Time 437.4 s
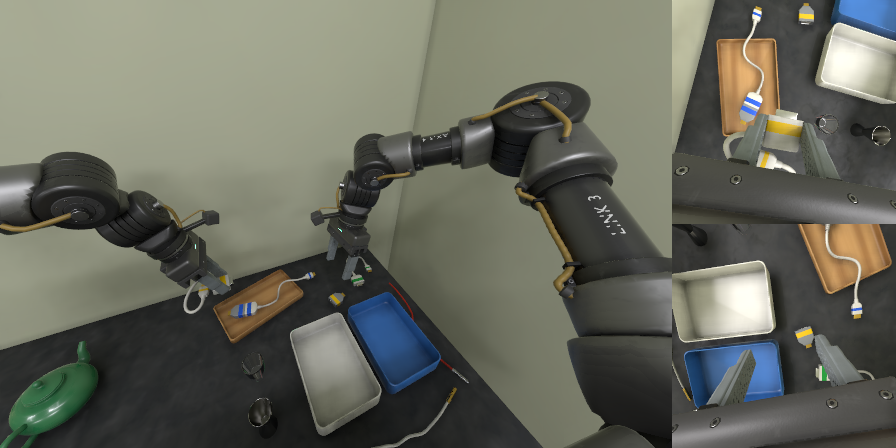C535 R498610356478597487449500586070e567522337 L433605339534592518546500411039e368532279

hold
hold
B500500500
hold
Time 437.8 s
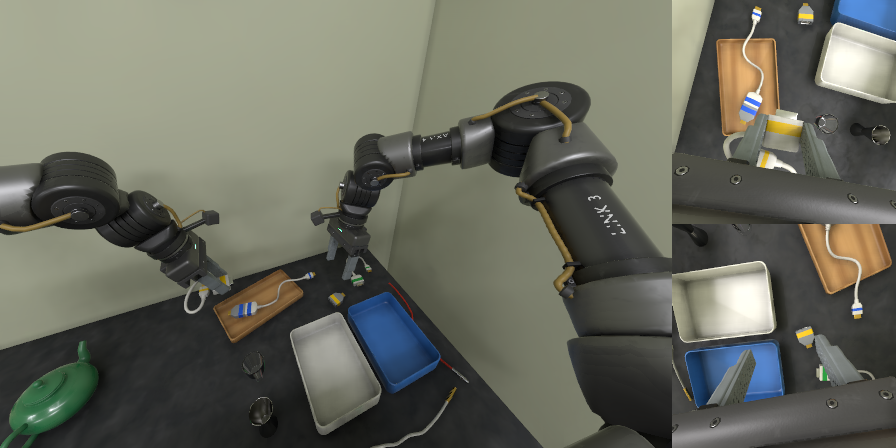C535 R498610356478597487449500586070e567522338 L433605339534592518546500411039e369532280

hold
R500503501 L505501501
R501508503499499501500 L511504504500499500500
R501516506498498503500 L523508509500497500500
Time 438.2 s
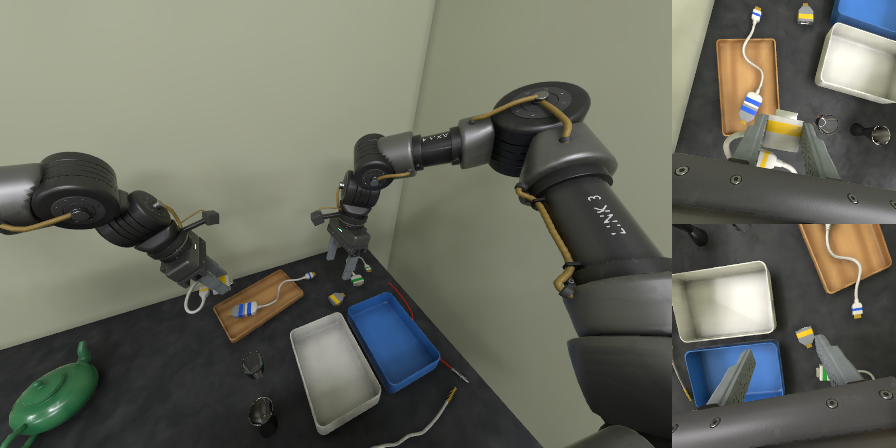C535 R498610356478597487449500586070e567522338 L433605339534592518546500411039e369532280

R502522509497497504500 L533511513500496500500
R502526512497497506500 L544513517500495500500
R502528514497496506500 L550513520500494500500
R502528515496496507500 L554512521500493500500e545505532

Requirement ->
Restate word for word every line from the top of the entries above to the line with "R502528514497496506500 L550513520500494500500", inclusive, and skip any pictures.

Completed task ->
Time 437.4 s
C535 R498610356478597487449500586070e567522337 L433605339534592518546500411039e368532279

hold
hold
B500500500
hold
Time 437.8 s
C535 R498610356478597487449500586070e567522338 L433605339534592518546500411039e369532280

hold
R500503501 L505501501
R501508503499499501500 L511504504500499500500
R501516506498498503500 L523508509500497500500
Time 438.2 s
C535 R498610356478597487449500586070e567522338 L433605339534592518546500411039e369532280

R502522509497497504500 L533511513500496500500
R502526512497497506500 L544513517500495500500
R502528514497496506500 L550513520500494500500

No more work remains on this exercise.